Quality Assessment of FOSS

From P2P Foundation
Jump to navigation Jump to search

Source

Compendium: INF5780 H2011: Open Source, Open Collaboration and Innovation


Introduction

by Arne-Kristian Groven, Kirsten Haaland et al.:

"Each year, large amounts of money are spent on failed software investments. Selecting business critical software is both a difficult and a risky task, with huge negative impact on business if the wrong choices are made. Uncertainty is high and transparency is low, making it hard to select candidate software.

The widespread development and use of Free/Libre and Open Source Software, FOSS, enable new ways of reducing risk by utilising the inherent transparency of FOSS. Transparency is related to the fact that the source code is available on the Internet. In addition, most of the communication about the software takes place on the Internet. Hence, a pool of information is available to anyone wanting to reduce risk when selecting business critical software among FOSS candidates.
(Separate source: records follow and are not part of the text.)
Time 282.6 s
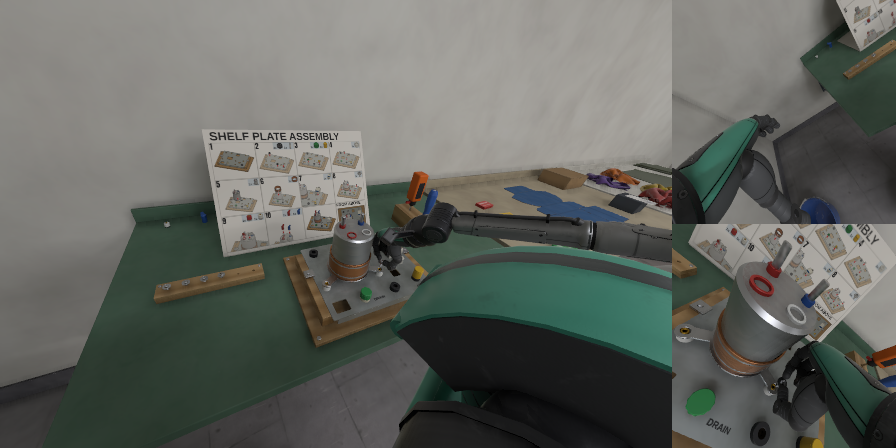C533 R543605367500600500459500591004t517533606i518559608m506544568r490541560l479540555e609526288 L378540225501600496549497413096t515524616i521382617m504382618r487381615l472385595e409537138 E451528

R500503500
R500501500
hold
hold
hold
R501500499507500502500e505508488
Tools and methods for assessing FOSS software, based on measuring data available on the Internet, have been a research issue the last decade. The name FOSS quality (and maturity) model or FOSS quality (and maturity) assessment method appear in the literature to describe such methods. Alternatively, they could also have been referred to as FOSS trust/risk assessment models. There exist two generations of FOSS quality assessment methods, where the first generation was published between 2003 and 2005. About four or five methods were introduced, having a rather limited set of metrics and manual work procedures. In most cases the only software tool support consists of excel-templates for calculations. A second generation of methods was published between 2008 and 2010, following extensive research funding from the European Community. These methods differ from the first generation in increased complexity, both regarding the number of metrics used and the fact that they are semi-automatic approaches with associated software tool support.
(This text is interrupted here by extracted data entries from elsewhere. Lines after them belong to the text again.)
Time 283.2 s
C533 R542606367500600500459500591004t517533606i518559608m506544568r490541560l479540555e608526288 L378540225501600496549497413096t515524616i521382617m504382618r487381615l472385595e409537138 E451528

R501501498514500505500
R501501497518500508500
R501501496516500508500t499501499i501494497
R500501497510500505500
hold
In the following text, one first and one second generation FOSS quality model are presented, discussed, and compared with the other. This is done in order to give the reader a brief introduction into such methods; their structure, they work context, their strengths and weaknesses. The intension is not to give a detailed tutorial of any of the methods, but instead to indicate the principles. The text presented here is based on comparative studies and experiments performed in 2009/2010 (Glott et al., 2010; Groven et al., 2010; Haaland et al., 2010).


Software Quality Models

"After briefly introducing traditional software quality models we give a short overview of first and second generation FOSS quality models. The latter will be presented in-depth in the following sections.

...

First Generation FOSS Quality Models

While the traditional software quality models have a history of around four decades, the first FOSS quality and maturity models emerged between 2003 and 2005. While traditional quality models originate in the context of traditional software industry and its proprietary business models, FOSS characteristics are not covered by such models. Among the first generation FOSS quality models are: (i) the Open Source Maturity Model, OSMMCapgemini, provided under a non-free license, (Duijnhouwer andWiddows, 2003); (ii) the Open Source Maturity Model, OSMM Navica, provided under the Academic Free License and briefly described by Golden (2004); (iii) the Qualification and Selection of Open Source software1, QSOS, provided by Atos Origin under the GNU Free Documentation License; and (iv) the Open Business Readiness Rating2, OpenBRR, provided by Carnegie Mellon West Center for Open Source Investigation, made available under the Creative Commons BY-NC-SA 2.5 License. All the above quality models are drawing on traditional models, which have been adapted and extended to be applicable to FOSS. All models are based on a manual work, supported by evaluation forms or templates. The most sophisticated tool support can be found for QSOS, where the evaluation is supported by either a stand-alone program or a Firefox plug-in, which also enables feeding results back to the QSOS website for others to download. But still, the data gathering and evaluation itself is a manual work process.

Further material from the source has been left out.